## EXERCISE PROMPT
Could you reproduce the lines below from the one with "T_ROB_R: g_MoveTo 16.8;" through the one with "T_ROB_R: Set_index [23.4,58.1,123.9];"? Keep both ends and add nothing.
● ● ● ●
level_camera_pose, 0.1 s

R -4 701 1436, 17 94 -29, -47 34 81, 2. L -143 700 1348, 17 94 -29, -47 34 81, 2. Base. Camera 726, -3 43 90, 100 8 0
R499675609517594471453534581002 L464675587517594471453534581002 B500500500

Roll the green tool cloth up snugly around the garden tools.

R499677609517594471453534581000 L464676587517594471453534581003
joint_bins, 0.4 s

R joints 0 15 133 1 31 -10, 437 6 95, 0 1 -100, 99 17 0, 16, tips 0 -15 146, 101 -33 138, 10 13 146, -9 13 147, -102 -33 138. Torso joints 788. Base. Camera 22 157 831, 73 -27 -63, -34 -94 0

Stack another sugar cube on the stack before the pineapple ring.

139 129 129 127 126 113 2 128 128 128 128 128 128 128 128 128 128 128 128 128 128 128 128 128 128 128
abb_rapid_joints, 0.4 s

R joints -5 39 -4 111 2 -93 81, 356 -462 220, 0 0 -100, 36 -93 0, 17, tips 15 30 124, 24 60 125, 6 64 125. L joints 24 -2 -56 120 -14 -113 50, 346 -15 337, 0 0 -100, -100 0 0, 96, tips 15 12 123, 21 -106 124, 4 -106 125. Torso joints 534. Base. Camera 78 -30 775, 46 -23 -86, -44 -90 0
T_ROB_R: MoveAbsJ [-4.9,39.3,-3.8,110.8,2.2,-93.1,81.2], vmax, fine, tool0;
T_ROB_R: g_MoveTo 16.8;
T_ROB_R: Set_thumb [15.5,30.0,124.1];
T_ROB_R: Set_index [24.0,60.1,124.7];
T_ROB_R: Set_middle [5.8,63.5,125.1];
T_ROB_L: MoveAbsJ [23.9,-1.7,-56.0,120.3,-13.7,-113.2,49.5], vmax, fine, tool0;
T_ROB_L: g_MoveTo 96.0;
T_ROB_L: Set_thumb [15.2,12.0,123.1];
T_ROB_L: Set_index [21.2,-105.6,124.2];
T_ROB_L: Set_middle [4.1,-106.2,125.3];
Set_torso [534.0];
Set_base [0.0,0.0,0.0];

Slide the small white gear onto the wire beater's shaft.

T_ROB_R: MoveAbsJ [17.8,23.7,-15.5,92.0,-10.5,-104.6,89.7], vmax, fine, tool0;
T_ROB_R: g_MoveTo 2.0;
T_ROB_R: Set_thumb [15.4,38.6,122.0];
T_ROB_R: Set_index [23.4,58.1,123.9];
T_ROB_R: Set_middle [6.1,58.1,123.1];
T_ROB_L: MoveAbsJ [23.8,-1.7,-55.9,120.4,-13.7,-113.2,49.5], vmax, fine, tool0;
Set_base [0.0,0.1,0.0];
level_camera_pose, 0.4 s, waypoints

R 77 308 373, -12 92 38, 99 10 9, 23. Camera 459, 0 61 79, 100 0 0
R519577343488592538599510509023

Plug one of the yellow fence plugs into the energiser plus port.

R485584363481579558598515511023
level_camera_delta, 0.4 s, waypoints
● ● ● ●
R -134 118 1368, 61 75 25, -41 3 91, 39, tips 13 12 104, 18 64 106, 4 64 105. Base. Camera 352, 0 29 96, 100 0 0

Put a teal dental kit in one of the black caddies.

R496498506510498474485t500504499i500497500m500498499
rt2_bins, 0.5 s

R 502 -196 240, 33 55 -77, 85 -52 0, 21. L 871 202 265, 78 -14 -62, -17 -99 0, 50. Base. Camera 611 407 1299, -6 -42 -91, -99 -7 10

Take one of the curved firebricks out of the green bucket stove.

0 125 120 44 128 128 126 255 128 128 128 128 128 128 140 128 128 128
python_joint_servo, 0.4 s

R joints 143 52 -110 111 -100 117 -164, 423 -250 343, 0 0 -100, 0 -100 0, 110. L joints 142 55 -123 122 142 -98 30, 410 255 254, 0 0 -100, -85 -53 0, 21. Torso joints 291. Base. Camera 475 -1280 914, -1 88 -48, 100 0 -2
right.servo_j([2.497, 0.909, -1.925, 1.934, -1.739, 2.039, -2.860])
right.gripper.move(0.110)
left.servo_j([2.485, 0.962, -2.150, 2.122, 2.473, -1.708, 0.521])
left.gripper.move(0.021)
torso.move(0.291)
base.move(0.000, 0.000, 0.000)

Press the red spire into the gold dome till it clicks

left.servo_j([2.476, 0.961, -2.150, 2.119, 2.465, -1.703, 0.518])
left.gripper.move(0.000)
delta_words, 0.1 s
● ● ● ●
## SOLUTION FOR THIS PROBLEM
T_ROB_R: g_MoveTo 16.8;
T_ROB_R: Set_thumb [15.5,30.0,124.1];
T_ROB_R: Set_index [24.0,60.1,124.7];
T_ROB_R: Set_middle [5.8,63.5,125.1];
T_ROB_L: MoveAbsJ [23.9,-1.7,-56.0,120.3,-13.7,-113.2,49.5], vmax, fine, tool0;
T_ROB_L: g_MoveTo 96.0;
T_ROB_L: Set_thumb [15.2,12.0,123.1];
T_ROB_L: Set_index [21.2,-105.6,124.2];
T_ROB_L: Set_middle [4.1,-106.2,125.3];
Set_torso [534.0];
Set_base [0.0,0.0,0.0];

Slide the small white gear onto the wire beater's shaft.

T_ROB_R: MoveAbsJ [17.8,23.7,-15.5,92.0,-10.5,-104.6,89.7], vmax, fine, tool0;
T_ROB_R: g_MoveTo 2.0;
T_ROB_R: Set_thumb [15.4,38.6,122.0];
T_ROB_R: Set_index [23.4,58.1,123.9];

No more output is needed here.